Consumer or Artist or Both or Neither

 

(some Adobe Illustrator thing I made when I discovered you could make star shapes have more points)

  I really want to write on here more but college pretty much just started and I want to really settle in before I dedicate my time to any other things. I get distracted so easily. I even have some homework that I could totally be working on right now, but I'm not really feeling like it. I like to post my little posts on my spam instagram but sometimes I go way to far into depth that it feels more like what I should be doing on here or in a diary than meaningless photo dumps. They're actually full of meaning! 

    On college: I like my classes and my teachers (professors?) for the most part. There are some classes where the prof is so vague in what they want you to do for an assignment, and then you ask for clarification and end up becoming more confused. Its weird trying to make friends. I feel like I've gone over it so many times in my head and in conversation with people,  I just can't dwell on it too much because it feels like I'm pitying myself rather than actually making an effort. My Integrative Seminar class and our first project has gotten me to think more about how I write and how impersonal I am when I write. The Studio and Seminar classes have the same theme which is Memory, so our first project was to write on one page about a specific memory but in an unconventional way. Non-linear, line breaks, strikethroughs and blackout poetry, etc, paired with a reading + discussion of Ocean Vuong's On Earth We're Briefly Gorgeous (love that book!). When I was trying to write I just kept going over the chronology of what happened in the memory and the surface level emotions that I was feeling. Maybe I should go to a writing workshop or something because I feel like it should come more naturally than it actually does..? Self doubt gets in the way of writing in "personal" ways.  Who cares if what I do is cliche, stereotypical, its been done before, or unoriginal? I care- I care a little too much about that. 

    Writing here is hopefully going to be kind of like exposure or rejection therapy. If I want to be a creative I need to actually create rather than think too hard if something is good enough for the world to see. If you love art, and music, and the act of creation, then there will be a point where you can't stand to solely be the consumer. You want to participate! Thats something I want to try and do more. Not only creating for yourself, but sharing it with others. It feels almost selfish not to do so. The truth is that anyone can do it, and unfortunately a lot of people have the idea that they could never create something as good as the art they admire. I wish people, including myself, could create without fear of judgement or materialistic goals in mind. ***

    Even this very topic is so played out, countless people have talked about it before me, and even more will talk about it after me. I'm actually getting a very uncanny feeling right now writing this. Maybe I've written these exact words before. Or said them to someone. If you're reading this and I said this to you, thats pretty cool! If you wrote this before, I think I plagiarized you, sorry. We all plagiarize, probably. 
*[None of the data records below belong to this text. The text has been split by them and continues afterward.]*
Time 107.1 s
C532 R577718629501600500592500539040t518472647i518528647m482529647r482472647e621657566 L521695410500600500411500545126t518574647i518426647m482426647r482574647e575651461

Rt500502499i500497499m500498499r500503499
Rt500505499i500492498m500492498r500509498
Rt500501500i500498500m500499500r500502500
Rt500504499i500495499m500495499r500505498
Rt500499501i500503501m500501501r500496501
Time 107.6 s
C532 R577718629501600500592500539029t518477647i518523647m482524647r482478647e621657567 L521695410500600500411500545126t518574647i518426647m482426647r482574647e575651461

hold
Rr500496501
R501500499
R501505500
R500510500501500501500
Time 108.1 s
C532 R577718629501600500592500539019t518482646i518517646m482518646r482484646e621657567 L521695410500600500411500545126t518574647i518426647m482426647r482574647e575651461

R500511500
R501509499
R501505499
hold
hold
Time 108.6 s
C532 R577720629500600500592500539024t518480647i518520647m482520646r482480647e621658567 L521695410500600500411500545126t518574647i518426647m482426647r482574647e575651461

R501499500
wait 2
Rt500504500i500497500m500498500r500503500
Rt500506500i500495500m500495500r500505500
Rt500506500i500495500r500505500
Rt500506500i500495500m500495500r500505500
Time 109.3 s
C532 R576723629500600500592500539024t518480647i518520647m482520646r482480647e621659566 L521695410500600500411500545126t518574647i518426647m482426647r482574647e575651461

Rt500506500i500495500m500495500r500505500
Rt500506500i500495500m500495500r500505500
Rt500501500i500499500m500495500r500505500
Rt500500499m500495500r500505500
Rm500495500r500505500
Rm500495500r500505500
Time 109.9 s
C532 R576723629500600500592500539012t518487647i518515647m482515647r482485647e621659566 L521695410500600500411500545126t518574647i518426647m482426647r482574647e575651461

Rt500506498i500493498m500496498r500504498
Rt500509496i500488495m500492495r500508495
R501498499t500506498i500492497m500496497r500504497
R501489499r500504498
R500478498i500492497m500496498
    A lot of my assignments are forcing me to do an insane amount of introspection that makes it all the worse to try and simultaneously meet people and get to know them. We're all sharing personal details about ourself which makes it both comfortable and uncomfortable at the same time. You know when you're ready to accommodate others but not give yourself any grace whatsoever? Yeah. Plus I've had a cough for past week and a half. I have to leave the classroom to get rid of my coughing fits... its horrible. AND: I got stuck in the Parsons building elevator for 40 minutes last week. I don't care, I will milk that horrible event for sympathy because it was truly an ordeal. Full elevator and it jerks to a full stop between floors. We had to call someone to fix it. The ventilation and AC was kind of weak and I was sweating bullets. 

     So I will close this one out with an affirmation that I will not get stuck in the elevator again, I will not judge myself so harshly, I will create, I will be weird, curious, and honest, which is something some faculty member at orientation week said. I wrote it down in my notes at the top of my class schedule as a reminder. 

*** edit: I'm now realizing that I wrote about this exact thing in my research paper for AP Literature.?? I must really love talking about this. okay... 

1 comment:

  1. This is awesome as freak. I think you wrote this so personally and I feel the exact same way as you when I'm writing my own stuff.
    College will (for the most part) get easier. And I promise to be weirder. I think that's a good goal.